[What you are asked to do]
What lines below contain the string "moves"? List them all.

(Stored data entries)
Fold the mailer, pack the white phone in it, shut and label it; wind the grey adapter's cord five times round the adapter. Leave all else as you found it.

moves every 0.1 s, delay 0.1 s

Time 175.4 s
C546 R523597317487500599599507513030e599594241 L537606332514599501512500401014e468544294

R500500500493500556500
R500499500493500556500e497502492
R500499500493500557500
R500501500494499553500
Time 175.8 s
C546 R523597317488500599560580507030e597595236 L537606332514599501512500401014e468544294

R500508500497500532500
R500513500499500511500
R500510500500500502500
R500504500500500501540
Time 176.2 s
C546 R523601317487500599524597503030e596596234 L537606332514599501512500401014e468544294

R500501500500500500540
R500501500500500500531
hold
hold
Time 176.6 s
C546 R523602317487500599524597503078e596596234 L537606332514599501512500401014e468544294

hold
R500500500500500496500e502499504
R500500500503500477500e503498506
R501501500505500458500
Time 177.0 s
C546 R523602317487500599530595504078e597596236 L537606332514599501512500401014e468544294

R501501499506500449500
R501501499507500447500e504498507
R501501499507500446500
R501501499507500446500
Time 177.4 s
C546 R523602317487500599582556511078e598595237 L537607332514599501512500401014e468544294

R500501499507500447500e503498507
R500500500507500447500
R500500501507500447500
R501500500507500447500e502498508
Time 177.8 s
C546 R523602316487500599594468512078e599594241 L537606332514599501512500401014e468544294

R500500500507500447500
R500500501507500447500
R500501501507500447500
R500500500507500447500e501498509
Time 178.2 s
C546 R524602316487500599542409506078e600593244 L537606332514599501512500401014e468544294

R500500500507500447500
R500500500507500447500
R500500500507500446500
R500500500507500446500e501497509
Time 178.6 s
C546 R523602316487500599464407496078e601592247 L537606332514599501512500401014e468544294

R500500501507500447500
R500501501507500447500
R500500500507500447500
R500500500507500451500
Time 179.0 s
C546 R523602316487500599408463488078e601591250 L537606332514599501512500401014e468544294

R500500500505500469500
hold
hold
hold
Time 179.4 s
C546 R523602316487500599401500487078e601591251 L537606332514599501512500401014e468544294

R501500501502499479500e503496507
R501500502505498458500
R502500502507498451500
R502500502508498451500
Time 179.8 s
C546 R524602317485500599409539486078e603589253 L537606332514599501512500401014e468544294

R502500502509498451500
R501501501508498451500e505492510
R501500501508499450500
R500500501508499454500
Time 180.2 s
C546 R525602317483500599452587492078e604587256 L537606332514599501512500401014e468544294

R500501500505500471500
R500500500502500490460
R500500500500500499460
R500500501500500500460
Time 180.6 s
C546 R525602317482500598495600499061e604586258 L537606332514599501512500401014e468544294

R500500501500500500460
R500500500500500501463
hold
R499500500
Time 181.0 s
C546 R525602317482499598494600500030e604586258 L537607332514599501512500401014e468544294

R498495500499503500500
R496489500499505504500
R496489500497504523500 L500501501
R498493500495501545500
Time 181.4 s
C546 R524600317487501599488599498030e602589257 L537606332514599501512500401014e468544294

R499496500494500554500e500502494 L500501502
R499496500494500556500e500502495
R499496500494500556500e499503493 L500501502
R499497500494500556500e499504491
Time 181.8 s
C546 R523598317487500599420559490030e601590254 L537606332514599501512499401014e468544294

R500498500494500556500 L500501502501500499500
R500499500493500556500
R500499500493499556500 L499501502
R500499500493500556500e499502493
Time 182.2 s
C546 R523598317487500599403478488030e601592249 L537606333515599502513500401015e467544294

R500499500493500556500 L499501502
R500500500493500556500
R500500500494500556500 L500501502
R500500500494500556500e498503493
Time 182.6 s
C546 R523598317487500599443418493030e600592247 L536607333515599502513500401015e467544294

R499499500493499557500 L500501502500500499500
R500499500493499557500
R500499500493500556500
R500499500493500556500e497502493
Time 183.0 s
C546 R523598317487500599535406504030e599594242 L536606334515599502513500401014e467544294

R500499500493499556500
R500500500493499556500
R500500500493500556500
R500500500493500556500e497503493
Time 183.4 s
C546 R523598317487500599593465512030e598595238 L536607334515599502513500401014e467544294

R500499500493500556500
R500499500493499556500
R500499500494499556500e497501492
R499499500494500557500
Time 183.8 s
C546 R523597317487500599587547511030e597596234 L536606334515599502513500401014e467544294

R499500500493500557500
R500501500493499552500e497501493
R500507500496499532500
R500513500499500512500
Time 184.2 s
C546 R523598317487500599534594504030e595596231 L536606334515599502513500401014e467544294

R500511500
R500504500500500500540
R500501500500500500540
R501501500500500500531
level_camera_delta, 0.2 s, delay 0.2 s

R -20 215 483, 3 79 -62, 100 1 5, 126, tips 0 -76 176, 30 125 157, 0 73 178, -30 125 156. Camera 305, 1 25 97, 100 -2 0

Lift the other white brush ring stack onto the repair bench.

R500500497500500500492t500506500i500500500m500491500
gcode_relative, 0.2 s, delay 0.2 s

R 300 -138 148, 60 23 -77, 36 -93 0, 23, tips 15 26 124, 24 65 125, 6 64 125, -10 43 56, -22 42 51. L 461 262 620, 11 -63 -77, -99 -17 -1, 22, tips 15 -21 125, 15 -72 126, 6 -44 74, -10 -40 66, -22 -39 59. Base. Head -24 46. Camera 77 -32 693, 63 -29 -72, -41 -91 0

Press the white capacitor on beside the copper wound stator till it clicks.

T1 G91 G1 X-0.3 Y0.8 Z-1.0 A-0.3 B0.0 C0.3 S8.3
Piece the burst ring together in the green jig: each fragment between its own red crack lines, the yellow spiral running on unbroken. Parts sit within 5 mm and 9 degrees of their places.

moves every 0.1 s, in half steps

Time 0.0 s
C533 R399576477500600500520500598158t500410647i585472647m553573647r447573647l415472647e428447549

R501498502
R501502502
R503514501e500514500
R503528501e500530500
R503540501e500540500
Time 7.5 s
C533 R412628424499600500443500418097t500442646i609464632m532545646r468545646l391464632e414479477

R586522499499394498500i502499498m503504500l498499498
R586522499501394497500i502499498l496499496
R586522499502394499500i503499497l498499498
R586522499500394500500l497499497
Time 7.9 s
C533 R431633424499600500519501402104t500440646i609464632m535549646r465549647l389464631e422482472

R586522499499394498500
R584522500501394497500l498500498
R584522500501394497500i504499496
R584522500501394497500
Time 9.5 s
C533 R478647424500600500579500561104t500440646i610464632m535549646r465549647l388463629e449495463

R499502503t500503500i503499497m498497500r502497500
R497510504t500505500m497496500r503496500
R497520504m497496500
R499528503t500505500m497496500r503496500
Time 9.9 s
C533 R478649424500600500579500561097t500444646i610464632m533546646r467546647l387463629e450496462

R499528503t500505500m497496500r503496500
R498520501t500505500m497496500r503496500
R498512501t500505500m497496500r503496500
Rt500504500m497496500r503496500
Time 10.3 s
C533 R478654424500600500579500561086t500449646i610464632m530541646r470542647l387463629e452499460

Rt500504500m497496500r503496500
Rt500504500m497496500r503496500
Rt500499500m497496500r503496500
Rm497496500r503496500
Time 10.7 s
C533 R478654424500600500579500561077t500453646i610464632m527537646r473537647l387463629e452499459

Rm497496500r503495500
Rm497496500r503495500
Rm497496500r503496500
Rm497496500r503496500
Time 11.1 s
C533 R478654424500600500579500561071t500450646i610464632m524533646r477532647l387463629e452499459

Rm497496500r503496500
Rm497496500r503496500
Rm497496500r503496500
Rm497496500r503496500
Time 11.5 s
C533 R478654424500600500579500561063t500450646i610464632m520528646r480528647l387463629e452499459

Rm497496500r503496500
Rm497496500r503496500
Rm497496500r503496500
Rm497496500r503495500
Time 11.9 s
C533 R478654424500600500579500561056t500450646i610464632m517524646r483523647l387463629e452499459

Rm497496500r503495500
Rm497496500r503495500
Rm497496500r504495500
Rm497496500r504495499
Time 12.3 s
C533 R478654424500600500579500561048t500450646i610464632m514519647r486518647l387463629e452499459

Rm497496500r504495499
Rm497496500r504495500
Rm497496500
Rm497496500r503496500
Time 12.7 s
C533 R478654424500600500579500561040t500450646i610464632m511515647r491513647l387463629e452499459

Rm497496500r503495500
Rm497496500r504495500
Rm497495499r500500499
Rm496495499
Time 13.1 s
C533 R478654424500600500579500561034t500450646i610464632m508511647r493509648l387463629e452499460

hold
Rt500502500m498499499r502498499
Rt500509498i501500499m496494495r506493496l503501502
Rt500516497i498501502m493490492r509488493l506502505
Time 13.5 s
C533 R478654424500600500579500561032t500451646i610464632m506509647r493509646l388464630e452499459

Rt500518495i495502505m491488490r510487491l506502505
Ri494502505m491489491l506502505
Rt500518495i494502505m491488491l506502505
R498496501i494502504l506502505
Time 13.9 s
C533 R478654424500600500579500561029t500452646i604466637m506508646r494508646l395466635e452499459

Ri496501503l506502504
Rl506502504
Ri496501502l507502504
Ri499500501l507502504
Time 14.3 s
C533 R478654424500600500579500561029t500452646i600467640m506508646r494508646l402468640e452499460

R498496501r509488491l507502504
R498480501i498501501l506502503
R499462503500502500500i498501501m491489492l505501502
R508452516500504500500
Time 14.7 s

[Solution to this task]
moves every 0.1 s, delay 0.1 s
moves every 0.1 s, in half steps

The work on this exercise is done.